Pourquoi, donc, il y a une association entre le miroir et la boule de verre ? Florence Bourgne explique qu’à l’époque, tous les miroirs en verre (par comparaison aux miroirs de métal poli) avaient été fait convexes à cause de la technique de sa production. Un petit miroir était un instrument fréquent pour un pèlerin qui l’utilisait pour regarder (le reflet s’agrandit) des reliques, ainsi, les miroir des pèlerins été vus comme des objets extrêmement précieux puisqu’ils avaient reçu le reflet d’un objet saint.

Le miroir convexe en verre donne à la fois la vision de la vie terrestre et du royaume céleste, donc il est un prisme qui transmet la lumière divine qui met en évidence la fragilité humaine mais promet en même temps un autre chemin à l’âme. Selon cette vision chrétienne, tous ce qui est terrestre va se détruire sauf l’âme immortel.

LE REMPLACEMENT DU MIROIR PAR LA VANITÉ

Cette relation délicate entre le miroir, la sphère de verre et le concept de vanité devait être assez évident pour les érudits de la fin du Moyen-Age puisqu’en 1505 après quelques éditions en français et en latin le miroir a disparu de la scène onirique du roman, il est remplacé par la vanité :

Pour le songe que jay songie auquel il come je croy na point de menchonge

ne chose vaine sans plus attendre

doy donner congie a loie de monde.

Hoc sompnicem quand vidi non est presertim inutile visum

aut inane. sed potioc docior

abitere omnem seculi vanitatem…

« À la suite du rêve auquel je songeai, dans lequel je crois qu’il n’y a pas de mensonge, ni de choses vaines, je dois m’éloigner des lois de ce monde (terrestre). Le songe auquel je songeai, n’est ni vain, ni vide, au contraire, j’appris a éviter toute la vanité de ce monde ».

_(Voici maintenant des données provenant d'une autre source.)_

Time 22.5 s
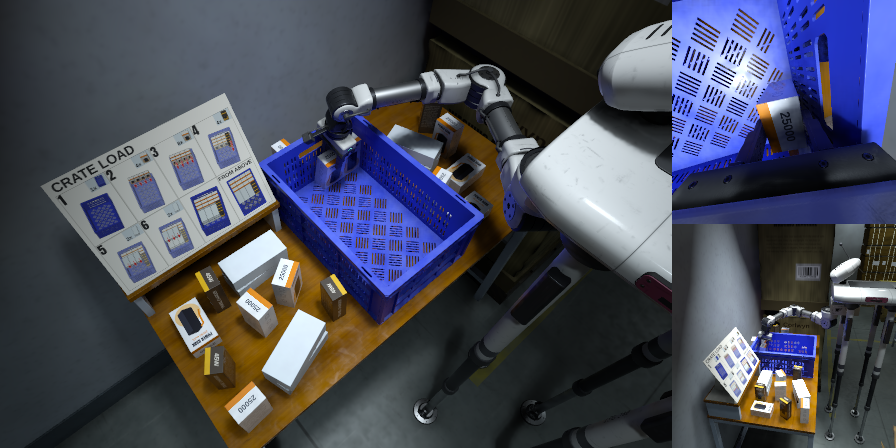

Par cela nous voyons qu’au début du XVIe siècle, l’idée de la vanité de tout ce qui se passe dans le monde terrestre est déjà présent. Il faut attendre la fin du ce siècle pour que le concept puisse trouver la forme qui convient mieux, celle de la nature morte.

Il est quelque peu dommage que le books.google.com ne permet pas de lire la conclusion de cet article extrêmement intéressant mais même la partie accessible donne déjà beaucoup à réfléchir sur la vanité. Ainsi on peut y trouver non seulement un motif de la méditation sur la mort mais également un espoir.

Jacques de Gheyn, Vanité, 1603. Metropolitan Museum, New York

Jacques de Gheyn, Vanité, 1603. Metropolitan Museum, New York

Dans sa forme allégorique, les peintres expriment l’idée que si les choses terrestres comme des objets-symboles de la richesse, du pouvoir, de la gloire et des plaisirs sont mortels, ils vont être engloutir par le temps, l’âme humaine qui seule immortelle va dépasser la mort pour atteindre le royaume de Dieu. Et peut être, qui sait, cet âme invisible se cache dans le volume transparent reflétant la lumière divine.

Donc, la boule de verre, ou la bulle de savons, créent un effet de double optique, d’un prisme qui projette la vision du monde vain au ciel et qui visualise l’image de promesse céleste pour ceux qui attendent la mort avec l’humilité et l’espoir. Il nous semble que c’est n’est pas hasard que dans le tableau Vanité de Jacques de Ghein la sphère est présentée comme un objet de dévotion.